There isn’t much to say about my five years of American life. If I were to summarize it, everything was new for the first two years, and then the next two years were spent fitting in. The past year, I was thankful for everything, and since last week I realized the unfortunate fate of people who were like me. I couldn’t reconcile with a simple fact for 19 years. I was blind, deaf and disabled in every way possible. Before this surreal life, I was too busy and cornered with my own survival. Now when I was able to breathe in reality, I choked and everything I knew or thought I owned shattered into pieces forbidden to find. I thought God ruled the Supreme Court and served everyone with rightful justice. But then, during my five year-stays in America, I have come to realize that a trial can always be rigged. These 5 years of my life I was too traumatized. I was numb and tranquilized by injection of surreal life, and even when reality approached and struck me, I didn’t even budge. Just Last week, I got news informing my brother is now in a war with the Ethiopians and my sister ran away from her foster family. My format of identification was disfigured and now unrecognizable. My head kept on rambling meaningless words “But… They… I… differ…” I was missing, even when I walked, I walked hollow, even when I ate, and I ate for survival. It was back to the Somalia life again. Perhaps this is what they call an epiphany, or a failure. So I went through my Lost and Found bin, and evoked my life for the last time. Underneath the memories of the bloody town hall, my first flight and yesterday’s dinner, I finally found my lost shreds of vacancy life. Like a year old balloon, it was all shriveled, a balloon that once hung high up in the air celebrating a boy’s birthday.

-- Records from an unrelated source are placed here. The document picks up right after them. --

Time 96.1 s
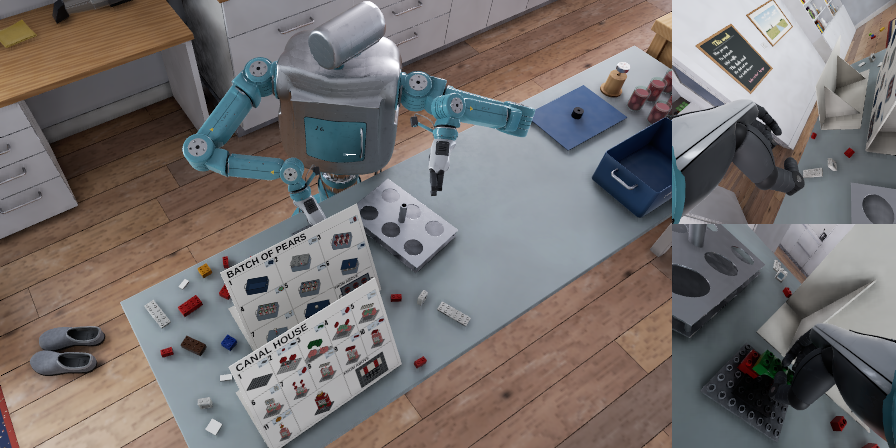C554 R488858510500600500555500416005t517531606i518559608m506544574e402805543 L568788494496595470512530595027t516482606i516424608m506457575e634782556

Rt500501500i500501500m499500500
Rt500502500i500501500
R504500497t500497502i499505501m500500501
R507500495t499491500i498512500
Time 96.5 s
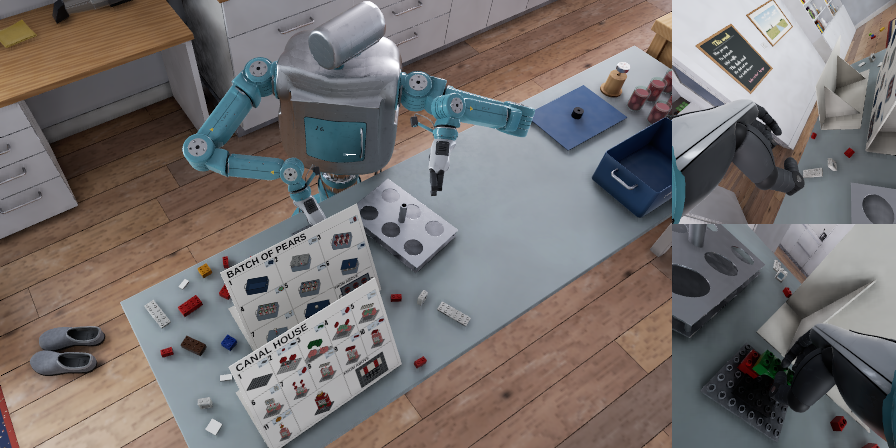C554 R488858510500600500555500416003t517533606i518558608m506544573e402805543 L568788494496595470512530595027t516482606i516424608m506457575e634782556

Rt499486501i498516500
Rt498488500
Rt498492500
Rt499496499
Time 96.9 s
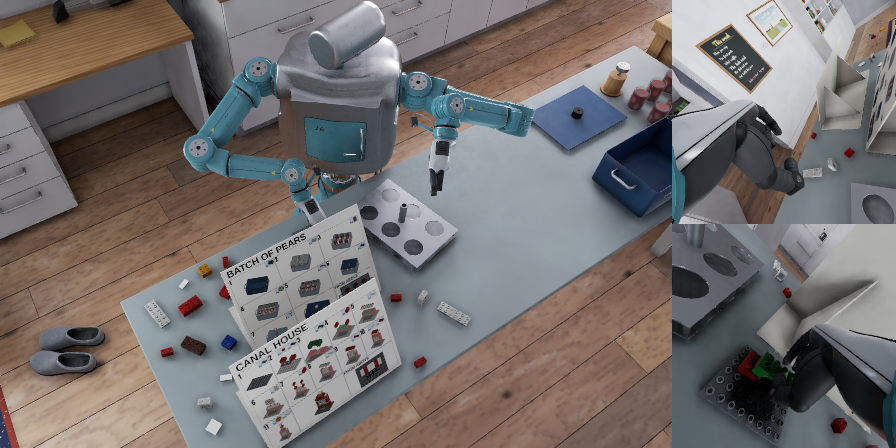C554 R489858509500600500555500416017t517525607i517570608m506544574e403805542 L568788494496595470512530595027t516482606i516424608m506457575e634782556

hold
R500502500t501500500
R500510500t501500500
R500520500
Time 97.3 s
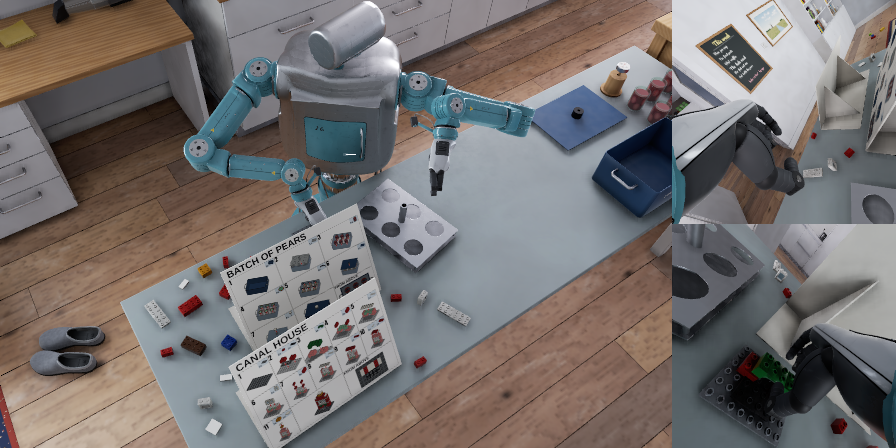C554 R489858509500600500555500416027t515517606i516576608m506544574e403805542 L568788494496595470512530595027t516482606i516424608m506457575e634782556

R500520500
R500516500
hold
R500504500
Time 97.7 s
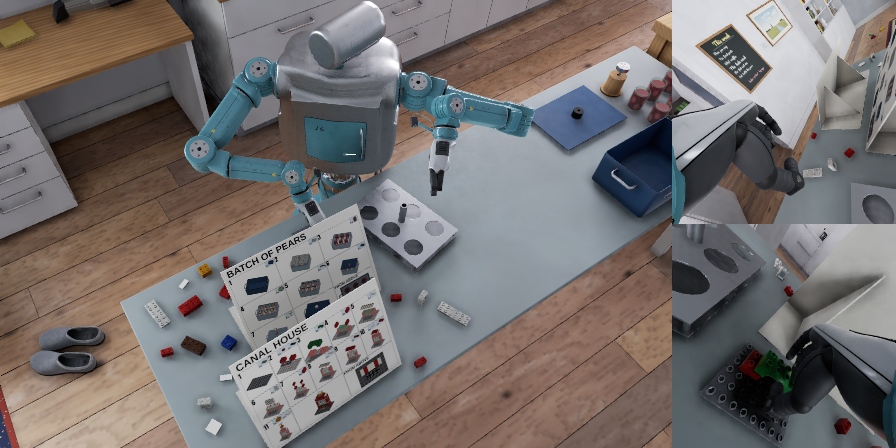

I didn’t know if I should take it out of the Lost and Found bin and wear it. Wear myself again to redefine myself? What I found was devoured by the saw dust of cut scenes of reality.
Here I am, 465 Broadway Ave West.
I chose the one on the top right shelf because the clerk said it will get the job done precisely and quick. I gave him my savings and walked out.
I pressed the cold steel against my tempo; the steel had no human temperature on it, just steel. I could feel my tempo tense as I clench my teeth. I felt the pumping beat through my tempo, another music beat I suppose? Ta lala Ta lala on the third verse, I did my solo. With my muscle tightening and my music blaring through the street of Thomas Ave, my finger wrapped around the trigger as if a child was holding dearly onto their lifeless parents. When the child cried, I cried, but they remained silent.